PackageKit is a new cross-distro framework that abstracts from the actual underlying package system. Backends are available for systems like yum, apt, conary (and more).

This spec investigates how it affects us and if/how we can make use of it.

Release Note

TBD

Rationale

PackageKit is a very interesting project that promises a unified way of package manipulation tools across all distros.

Use Cases

  • Bob comes from a different linux distro that uses PackageKit and switches to Ubuntu. He feels at home immediately when he finds that ubuntu offers PackageKit too.

Design

The next ubuntu release will be a LTS so we take a cautious approach to the adoption of PackageKit. We will package Packagekit and make it available in our repository. Applications like gnome-app-install and update-manager will be prepared for switching by abstracting the backend (currently python-apt) so that it's easy to flip a switch and make them use packagekit.
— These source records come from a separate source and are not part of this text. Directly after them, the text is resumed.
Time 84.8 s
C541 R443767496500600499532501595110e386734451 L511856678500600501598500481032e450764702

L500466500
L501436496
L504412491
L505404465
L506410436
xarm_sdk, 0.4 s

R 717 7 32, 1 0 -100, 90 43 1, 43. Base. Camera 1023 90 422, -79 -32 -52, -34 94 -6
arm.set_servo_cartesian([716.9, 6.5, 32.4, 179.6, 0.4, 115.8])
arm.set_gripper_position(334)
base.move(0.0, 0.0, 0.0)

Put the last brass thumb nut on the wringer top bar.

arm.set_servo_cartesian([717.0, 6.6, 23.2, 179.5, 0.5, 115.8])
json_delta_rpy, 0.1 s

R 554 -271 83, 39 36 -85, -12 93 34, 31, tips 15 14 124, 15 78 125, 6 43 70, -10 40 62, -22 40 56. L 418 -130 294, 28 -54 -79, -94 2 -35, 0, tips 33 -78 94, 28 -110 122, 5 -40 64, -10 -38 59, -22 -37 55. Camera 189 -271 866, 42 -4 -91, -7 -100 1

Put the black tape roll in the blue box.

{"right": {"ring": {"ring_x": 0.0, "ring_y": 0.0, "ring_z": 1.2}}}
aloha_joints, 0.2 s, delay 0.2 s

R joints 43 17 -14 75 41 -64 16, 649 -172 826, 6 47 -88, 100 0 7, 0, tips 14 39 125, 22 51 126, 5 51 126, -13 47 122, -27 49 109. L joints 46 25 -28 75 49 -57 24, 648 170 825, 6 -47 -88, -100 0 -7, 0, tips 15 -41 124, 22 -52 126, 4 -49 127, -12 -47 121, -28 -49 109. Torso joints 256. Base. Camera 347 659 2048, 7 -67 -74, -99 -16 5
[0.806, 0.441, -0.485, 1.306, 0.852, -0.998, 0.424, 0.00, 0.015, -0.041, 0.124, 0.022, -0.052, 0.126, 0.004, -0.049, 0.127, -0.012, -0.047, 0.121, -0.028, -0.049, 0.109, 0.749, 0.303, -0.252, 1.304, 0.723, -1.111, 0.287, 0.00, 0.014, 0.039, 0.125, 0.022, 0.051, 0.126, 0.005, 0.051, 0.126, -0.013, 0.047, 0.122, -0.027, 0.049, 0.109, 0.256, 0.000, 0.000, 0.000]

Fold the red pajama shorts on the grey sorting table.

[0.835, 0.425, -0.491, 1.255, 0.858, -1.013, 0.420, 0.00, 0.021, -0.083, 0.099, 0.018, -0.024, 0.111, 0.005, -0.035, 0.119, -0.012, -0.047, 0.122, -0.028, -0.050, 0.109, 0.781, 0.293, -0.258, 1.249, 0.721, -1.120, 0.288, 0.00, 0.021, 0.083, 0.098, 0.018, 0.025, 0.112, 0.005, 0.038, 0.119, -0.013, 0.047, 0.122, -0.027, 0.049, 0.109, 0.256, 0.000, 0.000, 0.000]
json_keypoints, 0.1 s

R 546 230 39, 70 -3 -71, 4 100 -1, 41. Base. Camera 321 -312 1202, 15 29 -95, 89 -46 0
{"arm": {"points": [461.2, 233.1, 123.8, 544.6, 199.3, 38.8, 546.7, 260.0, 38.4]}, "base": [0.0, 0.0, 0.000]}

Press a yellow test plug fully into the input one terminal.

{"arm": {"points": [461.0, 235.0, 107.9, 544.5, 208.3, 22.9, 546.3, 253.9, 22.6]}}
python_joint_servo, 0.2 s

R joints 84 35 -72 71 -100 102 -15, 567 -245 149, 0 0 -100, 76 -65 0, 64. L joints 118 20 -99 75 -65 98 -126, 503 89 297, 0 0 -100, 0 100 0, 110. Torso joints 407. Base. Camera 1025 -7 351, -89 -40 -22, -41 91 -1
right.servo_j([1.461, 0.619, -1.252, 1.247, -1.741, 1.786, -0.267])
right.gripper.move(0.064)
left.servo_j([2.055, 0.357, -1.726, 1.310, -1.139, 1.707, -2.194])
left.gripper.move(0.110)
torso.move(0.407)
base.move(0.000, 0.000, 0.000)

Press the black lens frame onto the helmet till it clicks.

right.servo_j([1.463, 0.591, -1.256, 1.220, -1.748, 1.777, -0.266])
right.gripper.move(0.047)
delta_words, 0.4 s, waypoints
We need to investigate and discuss with upstream what to do about interaction during a package install. Currently during a package install, interaction may be required for:

  • conffile prompts
  • debconf questions
  • terminal interaction

The debconf prompts can be made non-interactive easily with DEBIAN_FRONTEND=noninteractive. For the configuration we could add --force-confnew or --force-confold to the dpkg commandline (also this would conflict with the expectations that traditional users have). The terminal interaction is the hardest problem. It is currently not forbidden by debian policy to ask terminal questions and some core applications like libc6 do that in situations. This is a problem for an application like update-manager where there is no control over the packages that are going to be installed. This problem needs to be discussed with upstream. A possible solution is to provide an extension to the current protocol that is debian/dpkg specific. Another is to make terminal interaction deprecated in debian policy and get packages to follow that.

We need to review the current status of the apt/dpkg backend and help improve it.

Implementation

Some packaging work is done by Sebastian Heinlein in https://code.edge.launchpad.net/packagekit/. A packagekit team is created.

Outstanding Issues

Interaction during install is a problem for us that needs to be solved first.